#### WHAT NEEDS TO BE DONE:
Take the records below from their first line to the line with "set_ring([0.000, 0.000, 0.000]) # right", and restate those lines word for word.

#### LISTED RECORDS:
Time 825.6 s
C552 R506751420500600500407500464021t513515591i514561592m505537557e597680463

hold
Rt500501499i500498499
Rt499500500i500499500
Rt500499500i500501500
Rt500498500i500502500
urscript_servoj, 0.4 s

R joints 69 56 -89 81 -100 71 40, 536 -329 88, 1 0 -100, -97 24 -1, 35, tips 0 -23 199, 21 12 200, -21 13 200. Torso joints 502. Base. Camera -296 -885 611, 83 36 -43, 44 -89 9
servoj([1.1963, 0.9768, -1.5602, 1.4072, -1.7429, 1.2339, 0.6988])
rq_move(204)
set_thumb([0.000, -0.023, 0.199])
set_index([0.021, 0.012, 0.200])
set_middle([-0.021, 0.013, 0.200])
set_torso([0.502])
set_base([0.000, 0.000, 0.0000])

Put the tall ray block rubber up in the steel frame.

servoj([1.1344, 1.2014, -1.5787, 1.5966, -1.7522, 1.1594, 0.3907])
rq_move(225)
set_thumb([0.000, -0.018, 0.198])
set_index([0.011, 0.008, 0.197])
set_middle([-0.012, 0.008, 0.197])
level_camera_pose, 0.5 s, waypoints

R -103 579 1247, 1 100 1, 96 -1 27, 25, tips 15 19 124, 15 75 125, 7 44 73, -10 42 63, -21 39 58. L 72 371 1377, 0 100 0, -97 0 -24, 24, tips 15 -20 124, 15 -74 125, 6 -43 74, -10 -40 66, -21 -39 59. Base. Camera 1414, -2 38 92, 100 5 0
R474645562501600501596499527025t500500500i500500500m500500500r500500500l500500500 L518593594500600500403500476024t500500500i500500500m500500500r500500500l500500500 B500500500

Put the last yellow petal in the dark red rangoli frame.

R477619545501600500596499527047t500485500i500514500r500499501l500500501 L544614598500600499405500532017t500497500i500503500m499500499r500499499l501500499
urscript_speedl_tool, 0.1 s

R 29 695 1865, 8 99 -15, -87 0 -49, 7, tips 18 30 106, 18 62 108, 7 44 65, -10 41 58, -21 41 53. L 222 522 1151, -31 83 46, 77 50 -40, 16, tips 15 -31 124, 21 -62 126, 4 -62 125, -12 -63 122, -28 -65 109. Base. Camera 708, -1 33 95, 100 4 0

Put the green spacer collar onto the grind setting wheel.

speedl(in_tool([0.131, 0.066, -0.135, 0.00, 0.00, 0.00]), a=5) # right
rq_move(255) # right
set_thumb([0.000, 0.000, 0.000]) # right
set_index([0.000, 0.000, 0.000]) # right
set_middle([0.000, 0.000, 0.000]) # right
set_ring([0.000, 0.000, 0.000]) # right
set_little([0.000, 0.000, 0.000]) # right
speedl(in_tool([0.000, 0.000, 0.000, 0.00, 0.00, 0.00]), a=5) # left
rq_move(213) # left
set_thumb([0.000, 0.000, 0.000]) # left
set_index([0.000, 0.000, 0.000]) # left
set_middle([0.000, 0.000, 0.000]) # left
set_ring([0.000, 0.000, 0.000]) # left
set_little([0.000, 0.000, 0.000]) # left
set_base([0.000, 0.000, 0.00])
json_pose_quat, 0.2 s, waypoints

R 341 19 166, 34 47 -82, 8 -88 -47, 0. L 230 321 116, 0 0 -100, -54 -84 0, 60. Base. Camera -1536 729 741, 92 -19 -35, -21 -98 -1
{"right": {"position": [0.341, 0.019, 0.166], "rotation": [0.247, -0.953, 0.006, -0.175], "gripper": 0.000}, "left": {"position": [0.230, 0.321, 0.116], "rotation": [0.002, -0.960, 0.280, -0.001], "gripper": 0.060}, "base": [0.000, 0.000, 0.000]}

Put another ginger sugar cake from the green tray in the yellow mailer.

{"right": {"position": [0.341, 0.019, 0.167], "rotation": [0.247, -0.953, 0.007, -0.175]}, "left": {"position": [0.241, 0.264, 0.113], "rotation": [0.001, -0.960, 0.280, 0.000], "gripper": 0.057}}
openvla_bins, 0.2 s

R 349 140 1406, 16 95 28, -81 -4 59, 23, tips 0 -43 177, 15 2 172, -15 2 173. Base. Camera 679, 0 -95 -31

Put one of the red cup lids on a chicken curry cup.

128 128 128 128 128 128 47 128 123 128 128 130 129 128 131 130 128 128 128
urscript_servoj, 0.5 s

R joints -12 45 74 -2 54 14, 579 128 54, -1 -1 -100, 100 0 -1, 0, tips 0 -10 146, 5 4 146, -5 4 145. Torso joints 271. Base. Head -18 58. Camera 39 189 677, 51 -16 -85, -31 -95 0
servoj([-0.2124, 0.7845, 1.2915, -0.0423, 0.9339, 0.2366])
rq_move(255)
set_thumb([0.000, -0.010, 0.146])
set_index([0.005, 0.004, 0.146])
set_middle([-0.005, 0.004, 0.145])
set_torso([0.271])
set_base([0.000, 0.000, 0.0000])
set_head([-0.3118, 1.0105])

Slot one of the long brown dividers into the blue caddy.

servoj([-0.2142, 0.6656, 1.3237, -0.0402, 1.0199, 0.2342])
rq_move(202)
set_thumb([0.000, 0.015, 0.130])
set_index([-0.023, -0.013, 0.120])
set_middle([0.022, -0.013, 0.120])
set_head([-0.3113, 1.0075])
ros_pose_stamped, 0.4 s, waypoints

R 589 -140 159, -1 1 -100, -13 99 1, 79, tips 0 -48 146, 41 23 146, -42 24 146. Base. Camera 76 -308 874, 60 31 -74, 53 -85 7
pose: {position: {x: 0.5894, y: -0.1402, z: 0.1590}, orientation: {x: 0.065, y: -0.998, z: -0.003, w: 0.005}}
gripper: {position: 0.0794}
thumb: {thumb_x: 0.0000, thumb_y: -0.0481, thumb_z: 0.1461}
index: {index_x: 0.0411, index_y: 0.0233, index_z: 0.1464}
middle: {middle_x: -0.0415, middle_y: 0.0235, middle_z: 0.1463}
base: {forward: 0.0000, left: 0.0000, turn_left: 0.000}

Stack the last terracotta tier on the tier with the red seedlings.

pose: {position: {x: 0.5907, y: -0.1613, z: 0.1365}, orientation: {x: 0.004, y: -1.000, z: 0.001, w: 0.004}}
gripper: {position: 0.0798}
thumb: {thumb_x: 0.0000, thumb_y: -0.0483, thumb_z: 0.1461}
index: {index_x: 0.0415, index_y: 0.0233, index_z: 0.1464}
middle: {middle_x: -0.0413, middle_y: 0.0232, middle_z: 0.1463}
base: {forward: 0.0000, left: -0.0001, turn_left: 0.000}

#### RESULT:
Time 825.6 s
C552 R506751420500600500407500464021t513515591i514561592m505537557e597680463

hold
Rt500501499i500498499
Rt499500500i500499500
Rt500499500i500501500
Rt500498500i500502500
urscript_servoj, 0.4 s

R joints 69 56 -89 81 -100 71 40, 536 -329 88, 1 0 -100, -97 24 -1, 35, tips 0 -23 199, 21 12 200, -21 13 200. Torso joints 502. Base. Camera -296 -885 611, 83 36 -43, 44 -89 9
servoj([1.1963, 0.9768, -1.5602, 1.4072, -1.7429, 1.2339, 0.6988])
rq_move(204)
set_thumb([0.000, -0.023, 0.199])
set_index([0.021, 0.012, 0.200])
set_middle([-0.021, 0.013, 0.200])
set_torso([0.502])
set_base([0.000, 0.000, 0.0000])

Put the tall ray block rubber up in the steel frame.

servoj([1.1344, 1.2014, -1.5787, 1.5966, -1.7522, 1.1594, 0.3907])
rq_move(225)
set_thumb([0.000, -0.018, 0.198])
set_index([0.011, 0.008, 0.197])
set_middle([-0.012, 0.008, 0.197])
level_camera_pose, 0.5 s, waypoints

R -103 579 1247, 1 100 1, 96 -1 27, 25, tips 15 19 124, 15 75 125, 7 44 73, -10 42 63, -21 39 58. L 72 371 1377, 0 100 0, -97 0 -24, 24, tips 15 -20 124, 15 -74 125, 6 -43 74, -10 -40 66, -21 -39 59. Base. Camera 1414, -2 38 92, 100 5 0
R474645562501600501596499527025t500500500i500500500m500500500r500500500l500500500 L518593594500600500403500476024t500500500i500500500m500500500r500500500l500500500 B500500500

Put the last yellow petal in the dark red rangoli frame.

R477619545501600500596499527047t500485500i500514500r500499501l500500501 L544614598500600499405500532017t500497500i500503500m499500499r500499499l501500499
urscript_speedl_tool, 0.1 s

R 29 695 1865, 8 99 -15, -87 0 -49, 7, tips 18 30 106, 18 62 108, 7 44 65, -10 41 58, -21 41 53. L 222 522 1151, -31 83 46, 77 50 -40, 16, tips 15 -31 124, 21 -62 126, 4 -62 125, -12 -63 122, -28 -65 109. Base. Camera 708, -1 33 95, 100 4 0

Put the green spacer collar onto the grind setting wheel.

speedl(in_tool([0.131, 0.066, -0.135, 0.00, 0.00, 0.00]), a=5) # right
rq_move(255) # right
set_thumb([0.000, 0.000, 0.000]) # right
set_index([0.000, 0.000, 0.000]) # right
set_middle([0.000, 0.000, 0.000]) # right
set_ring([0.000, 0.000, 0.000]) # right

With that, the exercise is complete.